What users DON'T have to worry about:
- ❌ No GPU required — works on pure CPU
- ❌ No Docker — runs natively
- ❌ No internet connection — completely offline
- ❌ No temp files — audio never touches disk
- ❌ No VRAM concerns — uses system RAM instead
- ❌ No cloud processing — your voice stays on your machine
- ❌ No API keys — the model runs locally
- ❌ No usage limits — unlimited transcription, forever
What users DO need to know:
- ⚠️ Lower accuracy than GPU-powered models (~7-8% WER vs 1.69-5.6%)

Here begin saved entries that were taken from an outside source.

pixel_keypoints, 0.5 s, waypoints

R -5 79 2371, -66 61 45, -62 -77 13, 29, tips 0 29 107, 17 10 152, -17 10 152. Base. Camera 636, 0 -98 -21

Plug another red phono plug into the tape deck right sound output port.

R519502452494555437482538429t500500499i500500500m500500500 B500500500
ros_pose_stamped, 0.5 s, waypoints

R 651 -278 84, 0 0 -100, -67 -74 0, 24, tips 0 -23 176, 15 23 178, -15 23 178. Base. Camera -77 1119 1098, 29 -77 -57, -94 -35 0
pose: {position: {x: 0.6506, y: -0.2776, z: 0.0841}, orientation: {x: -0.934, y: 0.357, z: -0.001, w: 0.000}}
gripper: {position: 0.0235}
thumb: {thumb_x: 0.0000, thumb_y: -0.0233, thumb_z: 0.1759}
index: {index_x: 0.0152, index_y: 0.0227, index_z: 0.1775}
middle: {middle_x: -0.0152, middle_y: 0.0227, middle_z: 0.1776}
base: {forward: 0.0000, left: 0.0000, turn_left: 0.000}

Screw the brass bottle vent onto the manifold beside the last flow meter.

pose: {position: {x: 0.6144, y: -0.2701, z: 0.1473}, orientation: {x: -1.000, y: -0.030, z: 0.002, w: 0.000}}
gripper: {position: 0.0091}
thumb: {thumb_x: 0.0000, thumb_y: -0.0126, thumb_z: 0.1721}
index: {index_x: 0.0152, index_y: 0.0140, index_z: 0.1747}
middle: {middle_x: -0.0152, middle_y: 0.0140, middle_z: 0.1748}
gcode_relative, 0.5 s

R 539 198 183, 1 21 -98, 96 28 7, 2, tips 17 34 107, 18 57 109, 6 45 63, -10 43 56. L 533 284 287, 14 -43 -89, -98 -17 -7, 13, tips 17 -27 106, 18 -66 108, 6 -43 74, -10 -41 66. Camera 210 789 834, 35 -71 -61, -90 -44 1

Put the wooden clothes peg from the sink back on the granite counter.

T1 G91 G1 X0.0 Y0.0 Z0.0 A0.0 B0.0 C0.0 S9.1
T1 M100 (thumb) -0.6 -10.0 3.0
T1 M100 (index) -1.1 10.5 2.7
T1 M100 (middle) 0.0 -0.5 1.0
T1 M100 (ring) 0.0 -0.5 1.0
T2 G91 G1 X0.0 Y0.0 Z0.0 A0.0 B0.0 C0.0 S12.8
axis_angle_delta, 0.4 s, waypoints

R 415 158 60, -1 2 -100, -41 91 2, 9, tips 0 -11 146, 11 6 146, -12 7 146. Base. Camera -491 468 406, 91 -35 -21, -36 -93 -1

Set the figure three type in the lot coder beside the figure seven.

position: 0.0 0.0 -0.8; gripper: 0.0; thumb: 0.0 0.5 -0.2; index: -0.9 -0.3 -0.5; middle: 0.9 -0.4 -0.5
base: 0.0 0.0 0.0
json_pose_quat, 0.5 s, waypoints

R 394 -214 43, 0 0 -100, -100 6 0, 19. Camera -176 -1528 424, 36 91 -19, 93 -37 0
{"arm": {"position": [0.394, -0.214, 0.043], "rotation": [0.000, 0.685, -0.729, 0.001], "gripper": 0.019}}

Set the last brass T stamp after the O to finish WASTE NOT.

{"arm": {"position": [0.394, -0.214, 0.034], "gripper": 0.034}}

- ⚠️ Needs tuning — hallucination filtering and silence detection still being refined
- ⚠️ No built-in punctuation — Moonshine outputs raw text without periods or commas
- ⚠️ English-focused — multi-language model available but accuracy varies
- ⚠️ First launch downloads ~200MB model files (cached after that)
Accuracy & Speed
| Metric | Value |
|---|---|
| Delivery | Streaming — live text updates as you speak |
| Latency | ~0.5 seconds (update interval configurable) |
| Word Error Rate | ~7-8% (usable but needs tuning) |
| Inference Speed | 5x faster than Whisper on CPU |
| Punctuation | ❌ Not built-in — requires post-processing |
| Capitalisation | ❌ Not built-in — requires post-processing |
| Languages | English primary, multi-language available |
| Hallucination Risk | ⚠️ Moderate — silence detection needs improvement |
Accuracy Context
Moonshine's ~7-8% WER means roughly 1 in 13 words may be incorrect. For casual dictation, quick notes, and brainstorming, this is perfectly usable. For professional documents or medical/legal transcription, the GPU-powered models (VoxBar AI or Ultra) are recommended.
Hardware Requirements
| Requirement | Minimum | Recommended |
|---|---|---|
| GPU | ❌ Not required | Any GPU for acceleration |
| GPU (NVIDIA) | ✅ Supported (optional) | Any NVIDIA GPU |
| GPU (AMD) | ✅ Supported (optional) | Any AMD GPU |
| GPU (Intel) | ✅ Supported (optional) | Intel integrated |
| RAM | 4GB | 8GB+ |
| Disk | ~200MB for model | SSD recommended |
| OS | Windows 10/11 | Windows 10/11 |
| Software | Python 3.10+ | pip install moonshine-voice |
| Docker | ❌ Not required | — |
License & Attribution
| Detail | Value |
|---|---|
| Model | Moonshine v2 |
| Creator | Useful Sensors |
| License | Apache 2.0 (fully commercial) |
| Attribution | Not required (but appreciated) |
| Distribution | Can be bundled and sold commercially |
Where It Fits in the Suite
| Feature | VoxBar Pro | VoxBar AI | VoxBar Ultra | VoxBar Lite |
|---|---|---|---|---|
| Accuracy | ★★★★★ | ★★★★★ | ★★★★★ | ★★★☆☆ |
| GPU Required | Yes (8GB+) | Yes (6GB+) | Yes (2GB+) | No |
| VRAM | ~8-10GB | ~6-8GB | ~2GB | 0GB |
| Docker | Yes | No | No | No |
| CPU-only | ❌ | ❌ | ❌ | ✅ |
| AMD support | Docker only | ❌ | ❌ | ✅ |
| Punctuation | ✅ | ✅ | ✅ | ❌ |
| Model size | ~8GB | ~5GB | ~1.2GB | ~200MB |
| Best for | Premium users | Long sessions | Fast English | Everyone — any hardware |
Bottom line: VoxBar Lite is the universal access point to the VoxBar suite. It's the model that ensures every customer can use VoxBar, regardless of their hardware. It won't match the accuracy of the GPU-powered models, but it brings voice transcription to machines that otherwise couldn't run any AI model at all.